The length of the observation journal pages got thoroughly out of hand in mid-February.

Left page: Magpies and the doppler effect of lawn mowers, and how memory is stored in places.

Right page: Most ways I have of breaking things open and/or finding ideas involve knocking two stories (or other things) together until something interesting falls out. In this case, I was trying to formalise that approach. It spilled over into another double-page spread, and the conclusion that this is a process that works better in motion.
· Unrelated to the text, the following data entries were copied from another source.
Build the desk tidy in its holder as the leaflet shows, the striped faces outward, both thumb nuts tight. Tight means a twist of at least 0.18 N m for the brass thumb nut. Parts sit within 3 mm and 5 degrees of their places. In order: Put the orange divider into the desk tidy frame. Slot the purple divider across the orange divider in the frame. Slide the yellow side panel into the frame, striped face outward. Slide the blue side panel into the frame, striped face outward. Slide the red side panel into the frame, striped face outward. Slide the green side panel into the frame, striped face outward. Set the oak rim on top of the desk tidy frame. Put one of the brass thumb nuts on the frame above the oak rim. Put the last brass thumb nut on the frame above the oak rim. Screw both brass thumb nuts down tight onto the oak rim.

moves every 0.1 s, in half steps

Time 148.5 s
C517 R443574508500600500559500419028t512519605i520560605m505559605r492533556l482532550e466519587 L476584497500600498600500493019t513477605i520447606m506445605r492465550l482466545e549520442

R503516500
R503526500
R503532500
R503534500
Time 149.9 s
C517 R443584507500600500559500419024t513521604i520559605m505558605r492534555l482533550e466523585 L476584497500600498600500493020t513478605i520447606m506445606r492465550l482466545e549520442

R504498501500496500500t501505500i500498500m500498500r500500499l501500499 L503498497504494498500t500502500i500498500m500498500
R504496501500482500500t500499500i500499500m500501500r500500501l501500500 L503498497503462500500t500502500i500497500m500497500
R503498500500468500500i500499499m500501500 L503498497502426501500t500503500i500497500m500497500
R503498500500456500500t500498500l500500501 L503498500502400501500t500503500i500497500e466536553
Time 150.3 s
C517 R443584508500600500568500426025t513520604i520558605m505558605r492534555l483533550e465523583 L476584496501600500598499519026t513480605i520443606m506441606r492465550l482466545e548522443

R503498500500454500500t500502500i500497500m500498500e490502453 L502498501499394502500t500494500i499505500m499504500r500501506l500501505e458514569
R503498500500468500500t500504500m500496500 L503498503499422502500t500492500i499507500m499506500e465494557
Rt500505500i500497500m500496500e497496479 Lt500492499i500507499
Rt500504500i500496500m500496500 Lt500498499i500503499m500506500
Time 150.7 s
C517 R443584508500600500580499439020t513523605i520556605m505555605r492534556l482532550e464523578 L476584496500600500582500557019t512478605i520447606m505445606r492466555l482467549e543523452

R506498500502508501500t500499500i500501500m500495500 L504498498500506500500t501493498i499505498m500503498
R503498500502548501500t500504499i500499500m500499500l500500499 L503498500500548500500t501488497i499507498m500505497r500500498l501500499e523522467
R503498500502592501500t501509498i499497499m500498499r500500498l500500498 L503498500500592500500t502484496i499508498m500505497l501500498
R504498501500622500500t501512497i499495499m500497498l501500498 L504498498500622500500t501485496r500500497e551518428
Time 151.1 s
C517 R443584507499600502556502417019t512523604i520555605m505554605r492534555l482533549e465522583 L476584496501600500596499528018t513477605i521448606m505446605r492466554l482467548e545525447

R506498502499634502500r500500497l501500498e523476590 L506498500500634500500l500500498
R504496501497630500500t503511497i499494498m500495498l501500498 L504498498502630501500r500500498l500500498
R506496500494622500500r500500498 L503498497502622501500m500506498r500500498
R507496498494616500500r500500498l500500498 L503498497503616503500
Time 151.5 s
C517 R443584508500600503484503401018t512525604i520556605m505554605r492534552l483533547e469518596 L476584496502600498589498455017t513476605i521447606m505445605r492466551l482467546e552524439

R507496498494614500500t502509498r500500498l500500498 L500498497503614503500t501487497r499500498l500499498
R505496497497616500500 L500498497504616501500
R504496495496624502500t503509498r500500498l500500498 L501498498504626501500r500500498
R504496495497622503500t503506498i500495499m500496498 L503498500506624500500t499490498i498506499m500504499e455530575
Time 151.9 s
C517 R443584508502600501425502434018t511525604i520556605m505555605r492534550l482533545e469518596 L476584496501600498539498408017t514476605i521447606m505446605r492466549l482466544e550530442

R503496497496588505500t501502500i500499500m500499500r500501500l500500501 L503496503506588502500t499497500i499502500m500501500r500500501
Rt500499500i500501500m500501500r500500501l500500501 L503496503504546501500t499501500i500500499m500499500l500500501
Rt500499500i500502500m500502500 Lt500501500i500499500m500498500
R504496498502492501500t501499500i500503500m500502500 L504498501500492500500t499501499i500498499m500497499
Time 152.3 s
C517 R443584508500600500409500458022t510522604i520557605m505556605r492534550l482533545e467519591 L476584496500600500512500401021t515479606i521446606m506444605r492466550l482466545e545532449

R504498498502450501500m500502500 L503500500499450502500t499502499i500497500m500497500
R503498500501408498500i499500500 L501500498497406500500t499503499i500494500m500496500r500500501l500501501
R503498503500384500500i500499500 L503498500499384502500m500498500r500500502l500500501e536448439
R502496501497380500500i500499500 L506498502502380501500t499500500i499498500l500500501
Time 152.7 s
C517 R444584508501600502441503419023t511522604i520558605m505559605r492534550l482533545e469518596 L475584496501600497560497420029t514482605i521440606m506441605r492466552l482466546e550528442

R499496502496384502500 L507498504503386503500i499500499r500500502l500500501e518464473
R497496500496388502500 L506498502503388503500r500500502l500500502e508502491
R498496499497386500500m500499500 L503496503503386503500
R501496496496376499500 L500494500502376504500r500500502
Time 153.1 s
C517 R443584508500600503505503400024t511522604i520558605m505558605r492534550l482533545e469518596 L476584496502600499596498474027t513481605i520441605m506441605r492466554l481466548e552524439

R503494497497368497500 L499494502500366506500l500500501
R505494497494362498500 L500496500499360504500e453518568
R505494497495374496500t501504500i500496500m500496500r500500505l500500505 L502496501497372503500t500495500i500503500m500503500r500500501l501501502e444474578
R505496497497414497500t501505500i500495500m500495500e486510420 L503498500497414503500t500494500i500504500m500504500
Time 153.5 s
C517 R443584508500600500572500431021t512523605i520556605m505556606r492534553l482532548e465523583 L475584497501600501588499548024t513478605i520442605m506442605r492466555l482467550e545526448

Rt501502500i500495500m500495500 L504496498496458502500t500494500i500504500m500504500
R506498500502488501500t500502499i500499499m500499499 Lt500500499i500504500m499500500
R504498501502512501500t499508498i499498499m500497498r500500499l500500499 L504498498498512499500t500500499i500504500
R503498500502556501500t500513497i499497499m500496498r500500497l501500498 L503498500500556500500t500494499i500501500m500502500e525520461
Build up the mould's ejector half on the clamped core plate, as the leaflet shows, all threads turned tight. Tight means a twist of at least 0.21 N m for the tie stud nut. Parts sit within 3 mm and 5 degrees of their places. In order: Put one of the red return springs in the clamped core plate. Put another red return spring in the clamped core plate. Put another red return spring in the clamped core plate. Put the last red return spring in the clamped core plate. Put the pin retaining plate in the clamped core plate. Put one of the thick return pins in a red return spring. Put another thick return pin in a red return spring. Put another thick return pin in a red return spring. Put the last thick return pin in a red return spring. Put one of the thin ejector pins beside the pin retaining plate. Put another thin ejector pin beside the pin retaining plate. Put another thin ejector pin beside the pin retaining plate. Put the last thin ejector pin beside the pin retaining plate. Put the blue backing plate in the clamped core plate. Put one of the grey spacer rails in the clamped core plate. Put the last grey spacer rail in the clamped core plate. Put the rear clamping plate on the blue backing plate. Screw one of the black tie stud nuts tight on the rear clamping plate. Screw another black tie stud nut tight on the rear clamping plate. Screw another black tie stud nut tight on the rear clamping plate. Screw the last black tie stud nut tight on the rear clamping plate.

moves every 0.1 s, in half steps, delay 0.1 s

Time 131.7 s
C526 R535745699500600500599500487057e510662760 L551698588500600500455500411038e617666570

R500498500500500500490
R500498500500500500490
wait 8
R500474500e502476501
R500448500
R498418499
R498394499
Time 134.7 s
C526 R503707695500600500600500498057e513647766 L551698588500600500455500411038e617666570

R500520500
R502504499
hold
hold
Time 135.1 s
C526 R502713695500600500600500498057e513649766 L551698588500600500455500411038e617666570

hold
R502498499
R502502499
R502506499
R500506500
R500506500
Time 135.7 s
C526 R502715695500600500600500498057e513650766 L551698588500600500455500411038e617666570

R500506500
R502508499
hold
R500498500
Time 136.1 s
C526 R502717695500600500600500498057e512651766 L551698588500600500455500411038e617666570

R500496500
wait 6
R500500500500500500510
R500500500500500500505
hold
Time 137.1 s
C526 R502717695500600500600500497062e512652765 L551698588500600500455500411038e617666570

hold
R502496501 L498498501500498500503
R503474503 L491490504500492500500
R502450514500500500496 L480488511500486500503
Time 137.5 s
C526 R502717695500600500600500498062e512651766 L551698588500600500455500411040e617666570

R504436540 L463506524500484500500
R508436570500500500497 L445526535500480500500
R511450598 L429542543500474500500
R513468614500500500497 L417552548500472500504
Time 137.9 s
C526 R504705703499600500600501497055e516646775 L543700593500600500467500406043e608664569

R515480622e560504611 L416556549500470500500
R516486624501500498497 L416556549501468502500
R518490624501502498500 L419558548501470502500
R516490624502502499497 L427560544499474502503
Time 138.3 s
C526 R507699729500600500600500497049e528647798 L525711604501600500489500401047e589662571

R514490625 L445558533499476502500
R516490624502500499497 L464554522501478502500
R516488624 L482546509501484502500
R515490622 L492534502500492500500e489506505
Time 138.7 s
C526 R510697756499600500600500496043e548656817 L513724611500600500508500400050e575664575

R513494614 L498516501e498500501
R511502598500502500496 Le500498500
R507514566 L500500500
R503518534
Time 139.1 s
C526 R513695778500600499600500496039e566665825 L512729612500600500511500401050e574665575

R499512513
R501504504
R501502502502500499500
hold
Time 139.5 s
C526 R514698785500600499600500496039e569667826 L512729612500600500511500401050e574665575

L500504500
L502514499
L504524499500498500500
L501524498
The basic idea is to mix and match two stories. There are a few ways to do this, including:
- Looking for resonances (intriguing and useful, but particularly for express reworkings of a story);
- Randomising or forcibly mismatching all the elements (interesting but hard work if I don’t want to default to a mash-up/repurposing, which isn’t my favourite thing);
- Picking one pair of elements that aren’t an obvious match, pairing them up, and then following the consequences.
The last one is my favourite, and it’s useful for drawing and choosing textures, doing close readings, and playing with stories. For instance, making Mary Bennett from Pride and Prejudice the Little Red Riding Hood of a story forces a careful consideration of her relationships to other characters — and she doesn’t have many. (I like to use a version of Little Red Riding Hood that involves her getting away from the wolf and running over a river on sheets stretched by washerwomen, but in the case of Pride & Prejudice the best thing for Mary is (explicitly) finally being away from her sisters.)
Making Rochester of Jane Eyre a Little Red Riding Hood and committing to that misreading once turned into a whole story (“The Wolves of Thornfield Hall, variations on a theme”, Eleven Eleven Journal #19, 2015). There’s a lot of material to work with.
Here’s the first half of the second double-page spread (the last page turned into a story outline which is still in progress).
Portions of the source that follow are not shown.